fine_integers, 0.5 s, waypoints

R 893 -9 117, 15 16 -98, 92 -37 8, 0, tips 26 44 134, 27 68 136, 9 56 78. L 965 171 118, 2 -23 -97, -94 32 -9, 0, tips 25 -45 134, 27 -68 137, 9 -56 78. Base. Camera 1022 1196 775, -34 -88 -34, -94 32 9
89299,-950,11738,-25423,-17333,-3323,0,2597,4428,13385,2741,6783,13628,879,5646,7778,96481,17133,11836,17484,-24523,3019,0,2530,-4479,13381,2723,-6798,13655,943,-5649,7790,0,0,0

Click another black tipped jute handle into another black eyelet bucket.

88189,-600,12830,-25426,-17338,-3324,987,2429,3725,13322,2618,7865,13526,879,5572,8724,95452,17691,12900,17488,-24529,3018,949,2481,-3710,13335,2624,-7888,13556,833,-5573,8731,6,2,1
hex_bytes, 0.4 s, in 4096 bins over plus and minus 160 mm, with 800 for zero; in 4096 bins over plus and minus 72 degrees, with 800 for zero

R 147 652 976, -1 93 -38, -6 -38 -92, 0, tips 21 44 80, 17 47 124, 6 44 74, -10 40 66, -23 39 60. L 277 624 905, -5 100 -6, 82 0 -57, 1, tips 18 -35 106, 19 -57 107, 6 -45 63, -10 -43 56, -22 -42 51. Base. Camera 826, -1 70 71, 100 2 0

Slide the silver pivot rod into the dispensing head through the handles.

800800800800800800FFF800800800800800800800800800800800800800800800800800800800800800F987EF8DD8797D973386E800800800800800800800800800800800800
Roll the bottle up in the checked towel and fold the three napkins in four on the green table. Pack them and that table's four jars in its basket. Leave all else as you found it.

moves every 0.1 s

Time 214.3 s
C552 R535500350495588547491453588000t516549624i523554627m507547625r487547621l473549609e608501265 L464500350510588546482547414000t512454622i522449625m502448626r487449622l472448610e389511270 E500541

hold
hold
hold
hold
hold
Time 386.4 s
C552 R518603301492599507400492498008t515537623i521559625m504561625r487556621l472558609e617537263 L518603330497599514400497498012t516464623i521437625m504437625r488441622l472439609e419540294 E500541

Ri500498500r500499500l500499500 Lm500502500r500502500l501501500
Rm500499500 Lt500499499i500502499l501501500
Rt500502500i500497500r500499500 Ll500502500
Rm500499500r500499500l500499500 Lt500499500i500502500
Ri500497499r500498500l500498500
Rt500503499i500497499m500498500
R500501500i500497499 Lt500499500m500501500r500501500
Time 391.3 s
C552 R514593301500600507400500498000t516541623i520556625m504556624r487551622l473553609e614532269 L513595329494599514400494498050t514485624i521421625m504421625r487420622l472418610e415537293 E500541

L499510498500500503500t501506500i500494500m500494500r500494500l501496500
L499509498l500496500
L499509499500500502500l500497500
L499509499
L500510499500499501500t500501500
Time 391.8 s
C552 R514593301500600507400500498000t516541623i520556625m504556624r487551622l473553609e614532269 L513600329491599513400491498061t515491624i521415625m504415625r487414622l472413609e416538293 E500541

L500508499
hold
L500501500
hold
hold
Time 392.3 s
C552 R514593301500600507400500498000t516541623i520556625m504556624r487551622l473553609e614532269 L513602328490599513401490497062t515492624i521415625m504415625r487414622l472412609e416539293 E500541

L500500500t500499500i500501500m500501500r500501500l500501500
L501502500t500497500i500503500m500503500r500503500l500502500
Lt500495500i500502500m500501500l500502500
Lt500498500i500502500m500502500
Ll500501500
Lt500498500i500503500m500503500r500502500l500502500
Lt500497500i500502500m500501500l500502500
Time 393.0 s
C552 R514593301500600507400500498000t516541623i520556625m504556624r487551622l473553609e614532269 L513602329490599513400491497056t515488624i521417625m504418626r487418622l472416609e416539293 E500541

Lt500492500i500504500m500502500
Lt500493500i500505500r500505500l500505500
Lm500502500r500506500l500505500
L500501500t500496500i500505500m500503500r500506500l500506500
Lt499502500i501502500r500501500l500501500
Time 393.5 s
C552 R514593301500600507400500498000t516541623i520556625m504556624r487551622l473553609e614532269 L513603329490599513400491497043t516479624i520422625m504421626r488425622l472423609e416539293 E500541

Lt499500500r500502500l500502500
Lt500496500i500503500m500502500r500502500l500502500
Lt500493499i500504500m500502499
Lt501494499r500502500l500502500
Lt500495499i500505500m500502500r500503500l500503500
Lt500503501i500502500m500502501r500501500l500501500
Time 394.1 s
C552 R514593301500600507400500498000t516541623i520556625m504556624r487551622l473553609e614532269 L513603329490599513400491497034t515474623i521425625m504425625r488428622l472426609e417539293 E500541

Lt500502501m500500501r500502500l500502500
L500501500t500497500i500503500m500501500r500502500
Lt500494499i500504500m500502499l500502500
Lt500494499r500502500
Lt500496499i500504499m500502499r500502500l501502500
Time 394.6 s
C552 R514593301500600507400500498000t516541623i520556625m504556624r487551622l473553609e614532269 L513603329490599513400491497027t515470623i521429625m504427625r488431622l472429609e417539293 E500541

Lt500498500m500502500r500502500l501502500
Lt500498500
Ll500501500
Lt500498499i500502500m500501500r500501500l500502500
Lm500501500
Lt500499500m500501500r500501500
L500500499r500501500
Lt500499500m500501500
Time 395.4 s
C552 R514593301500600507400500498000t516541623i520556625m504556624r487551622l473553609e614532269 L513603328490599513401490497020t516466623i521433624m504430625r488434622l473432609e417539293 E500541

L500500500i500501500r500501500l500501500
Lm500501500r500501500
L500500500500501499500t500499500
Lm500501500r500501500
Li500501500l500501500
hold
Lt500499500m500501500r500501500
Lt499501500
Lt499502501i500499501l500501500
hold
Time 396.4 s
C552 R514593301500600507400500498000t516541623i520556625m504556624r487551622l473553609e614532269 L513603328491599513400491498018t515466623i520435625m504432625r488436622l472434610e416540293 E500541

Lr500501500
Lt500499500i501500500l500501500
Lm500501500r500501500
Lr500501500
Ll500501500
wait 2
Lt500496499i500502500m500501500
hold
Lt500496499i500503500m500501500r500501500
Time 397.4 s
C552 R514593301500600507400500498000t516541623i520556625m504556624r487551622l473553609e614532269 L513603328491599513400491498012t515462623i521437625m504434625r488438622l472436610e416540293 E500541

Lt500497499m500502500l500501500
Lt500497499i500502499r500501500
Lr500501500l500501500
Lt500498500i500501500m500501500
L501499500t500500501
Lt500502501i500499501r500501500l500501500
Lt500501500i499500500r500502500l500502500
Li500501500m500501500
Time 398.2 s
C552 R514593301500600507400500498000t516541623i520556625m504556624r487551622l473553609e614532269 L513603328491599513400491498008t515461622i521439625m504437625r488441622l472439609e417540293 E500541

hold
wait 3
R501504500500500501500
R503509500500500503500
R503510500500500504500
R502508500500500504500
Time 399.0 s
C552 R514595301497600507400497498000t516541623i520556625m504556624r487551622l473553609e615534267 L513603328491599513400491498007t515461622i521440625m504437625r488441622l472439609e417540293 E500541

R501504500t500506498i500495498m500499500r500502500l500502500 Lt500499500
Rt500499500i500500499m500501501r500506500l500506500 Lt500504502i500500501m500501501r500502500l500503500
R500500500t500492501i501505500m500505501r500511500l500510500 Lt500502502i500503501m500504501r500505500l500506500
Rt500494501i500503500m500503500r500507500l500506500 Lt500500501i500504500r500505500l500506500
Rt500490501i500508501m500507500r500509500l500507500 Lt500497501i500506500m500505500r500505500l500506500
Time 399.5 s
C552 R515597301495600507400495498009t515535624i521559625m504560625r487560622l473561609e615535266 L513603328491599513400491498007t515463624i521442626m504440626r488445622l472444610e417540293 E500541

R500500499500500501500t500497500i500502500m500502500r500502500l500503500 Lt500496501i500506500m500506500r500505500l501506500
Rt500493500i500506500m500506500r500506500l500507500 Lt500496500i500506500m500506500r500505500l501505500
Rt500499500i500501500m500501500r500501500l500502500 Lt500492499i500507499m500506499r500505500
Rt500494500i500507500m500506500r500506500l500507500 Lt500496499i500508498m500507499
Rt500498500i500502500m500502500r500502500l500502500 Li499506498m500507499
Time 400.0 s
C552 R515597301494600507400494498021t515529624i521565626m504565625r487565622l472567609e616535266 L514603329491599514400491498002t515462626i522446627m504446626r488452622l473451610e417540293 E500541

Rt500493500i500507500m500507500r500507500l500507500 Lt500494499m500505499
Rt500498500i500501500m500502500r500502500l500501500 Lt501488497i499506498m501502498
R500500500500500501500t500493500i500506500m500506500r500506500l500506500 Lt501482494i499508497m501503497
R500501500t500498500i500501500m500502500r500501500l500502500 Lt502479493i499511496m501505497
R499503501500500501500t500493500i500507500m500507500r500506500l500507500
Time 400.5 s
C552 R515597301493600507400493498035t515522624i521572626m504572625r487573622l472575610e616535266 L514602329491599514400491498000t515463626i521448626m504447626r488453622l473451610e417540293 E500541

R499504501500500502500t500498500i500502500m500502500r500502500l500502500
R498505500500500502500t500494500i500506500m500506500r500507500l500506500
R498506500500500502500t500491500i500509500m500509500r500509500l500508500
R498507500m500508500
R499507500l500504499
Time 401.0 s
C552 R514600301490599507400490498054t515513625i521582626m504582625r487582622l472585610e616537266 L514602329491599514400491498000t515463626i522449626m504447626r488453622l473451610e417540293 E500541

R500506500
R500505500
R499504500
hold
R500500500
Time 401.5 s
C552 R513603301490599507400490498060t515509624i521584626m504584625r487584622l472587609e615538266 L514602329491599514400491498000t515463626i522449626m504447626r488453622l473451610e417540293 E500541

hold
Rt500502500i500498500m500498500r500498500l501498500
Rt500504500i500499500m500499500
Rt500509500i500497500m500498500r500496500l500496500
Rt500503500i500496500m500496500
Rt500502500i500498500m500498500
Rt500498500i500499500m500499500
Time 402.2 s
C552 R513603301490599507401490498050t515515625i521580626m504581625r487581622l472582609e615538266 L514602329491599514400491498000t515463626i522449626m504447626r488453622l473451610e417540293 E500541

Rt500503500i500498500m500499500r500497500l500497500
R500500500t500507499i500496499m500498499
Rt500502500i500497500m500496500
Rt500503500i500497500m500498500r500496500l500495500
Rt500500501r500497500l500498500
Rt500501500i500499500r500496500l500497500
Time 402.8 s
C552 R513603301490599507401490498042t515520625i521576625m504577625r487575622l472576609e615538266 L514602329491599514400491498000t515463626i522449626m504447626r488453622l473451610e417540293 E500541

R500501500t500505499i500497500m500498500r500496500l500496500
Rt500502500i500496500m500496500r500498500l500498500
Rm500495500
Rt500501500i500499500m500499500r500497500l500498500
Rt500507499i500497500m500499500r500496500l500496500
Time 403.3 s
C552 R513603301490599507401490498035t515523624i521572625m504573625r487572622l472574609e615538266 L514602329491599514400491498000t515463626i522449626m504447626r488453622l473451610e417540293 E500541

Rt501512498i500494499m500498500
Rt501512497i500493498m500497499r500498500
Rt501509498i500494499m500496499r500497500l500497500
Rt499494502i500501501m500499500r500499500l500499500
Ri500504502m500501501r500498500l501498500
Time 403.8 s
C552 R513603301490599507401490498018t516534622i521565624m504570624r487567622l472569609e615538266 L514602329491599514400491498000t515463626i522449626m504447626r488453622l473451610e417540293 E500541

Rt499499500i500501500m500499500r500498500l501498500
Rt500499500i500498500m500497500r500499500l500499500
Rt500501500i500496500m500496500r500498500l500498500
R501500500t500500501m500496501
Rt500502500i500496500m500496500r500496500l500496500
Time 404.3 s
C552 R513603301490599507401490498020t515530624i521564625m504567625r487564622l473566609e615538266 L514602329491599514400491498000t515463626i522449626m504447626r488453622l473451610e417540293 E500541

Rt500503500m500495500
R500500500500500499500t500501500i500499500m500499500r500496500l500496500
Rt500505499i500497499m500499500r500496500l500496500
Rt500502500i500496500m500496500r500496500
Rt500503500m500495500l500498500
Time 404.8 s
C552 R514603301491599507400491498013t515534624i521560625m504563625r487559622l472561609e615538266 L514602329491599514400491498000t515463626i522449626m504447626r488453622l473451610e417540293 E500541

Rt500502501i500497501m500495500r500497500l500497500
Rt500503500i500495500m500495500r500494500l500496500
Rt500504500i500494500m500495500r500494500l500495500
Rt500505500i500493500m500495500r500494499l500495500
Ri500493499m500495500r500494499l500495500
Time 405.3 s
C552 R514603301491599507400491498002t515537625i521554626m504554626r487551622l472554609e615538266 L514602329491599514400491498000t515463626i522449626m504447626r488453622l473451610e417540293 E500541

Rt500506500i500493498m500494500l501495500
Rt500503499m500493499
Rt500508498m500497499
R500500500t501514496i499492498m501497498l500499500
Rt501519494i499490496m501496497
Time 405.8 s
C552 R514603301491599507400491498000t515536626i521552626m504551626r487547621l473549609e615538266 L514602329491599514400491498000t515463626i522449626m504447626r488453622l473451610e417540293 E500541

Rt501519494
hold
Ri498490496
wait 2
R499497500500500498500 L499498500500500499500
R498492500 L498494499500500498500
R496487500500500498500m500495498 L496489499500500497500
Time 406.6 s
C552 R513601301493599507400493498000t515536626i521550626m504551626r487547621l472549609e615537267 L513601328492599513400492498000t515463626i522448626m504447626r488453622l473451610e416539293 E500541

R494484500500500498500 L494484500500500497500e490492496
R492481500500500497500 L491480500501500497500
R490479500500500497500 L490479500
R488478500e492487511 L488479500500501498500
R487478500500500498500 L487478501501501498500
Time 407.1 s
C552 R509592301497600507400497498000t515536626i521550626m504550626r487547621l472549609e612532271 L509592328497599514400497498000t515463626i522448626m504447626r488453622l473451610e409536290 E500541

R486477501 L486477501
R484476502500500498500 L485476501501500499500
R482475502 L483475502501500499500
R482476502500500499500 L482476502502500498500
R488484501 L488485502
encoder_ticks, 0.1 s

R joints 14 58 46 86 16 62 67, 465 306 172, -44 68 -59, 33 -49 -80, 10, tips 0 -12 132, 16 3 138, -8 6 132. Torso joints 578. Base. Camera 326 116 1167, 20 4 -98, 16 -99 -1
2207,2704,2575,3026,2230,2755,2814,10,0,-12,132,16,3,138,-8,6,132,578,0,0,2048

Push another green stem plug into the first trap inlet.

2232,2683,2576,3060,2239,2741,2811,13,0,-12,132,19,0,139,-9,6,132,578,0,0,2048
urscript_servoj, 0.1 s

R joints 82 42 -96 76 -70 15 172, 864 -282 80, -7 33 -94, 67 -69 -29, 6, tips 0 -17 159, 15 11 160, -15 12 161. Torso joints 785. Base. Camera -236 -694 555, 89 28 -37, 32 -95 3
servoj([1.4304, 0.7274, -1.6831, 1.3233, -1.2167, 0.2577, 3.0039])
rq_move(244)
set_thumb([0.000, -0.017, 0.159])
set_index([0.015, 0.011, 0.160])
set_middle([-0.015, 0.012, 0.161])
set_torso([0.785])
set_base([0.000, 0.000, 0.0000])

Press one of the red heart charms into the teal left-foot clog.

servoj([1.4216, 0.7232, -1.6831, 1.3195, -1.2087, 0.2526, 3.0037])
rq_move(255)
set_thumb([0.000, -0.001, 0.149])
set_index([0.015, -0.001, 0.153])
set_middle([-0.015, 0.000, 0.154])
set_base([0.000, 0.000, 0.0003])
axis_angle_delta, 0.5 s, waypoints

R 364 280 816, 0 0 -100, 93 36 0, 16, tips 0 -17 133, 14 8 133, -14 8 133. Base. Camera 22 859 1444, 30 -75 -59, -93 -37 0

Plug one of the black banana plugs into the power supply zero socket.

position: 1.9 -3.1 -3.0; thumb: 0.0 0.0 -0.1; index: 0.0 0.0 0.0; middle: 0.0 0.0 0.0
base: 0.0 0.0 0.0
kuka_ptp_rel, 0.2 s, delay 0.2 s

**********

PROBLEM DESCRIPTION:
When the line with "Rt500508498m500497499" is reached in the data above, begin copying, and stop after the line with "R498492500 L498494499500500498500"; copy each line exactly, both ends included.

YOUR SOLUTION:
Rt500508498m500497499
R500500500t501514496i499492498m501497498l500499500
Rt501519494i499490496m501496497
Time 405.8 s
C552 R514603301491599507400491498000t515536626i521552626m504551626r487547621l473549609e615538266 L514602329491599514400491498000t515463626i522449626m504447626r488453622l473451610e417540293 E500541

Rt501519494
hold
Ri498490496
wait 2
R499497500500500498500 L499498500500500499500
R498492500 L498494499500500498500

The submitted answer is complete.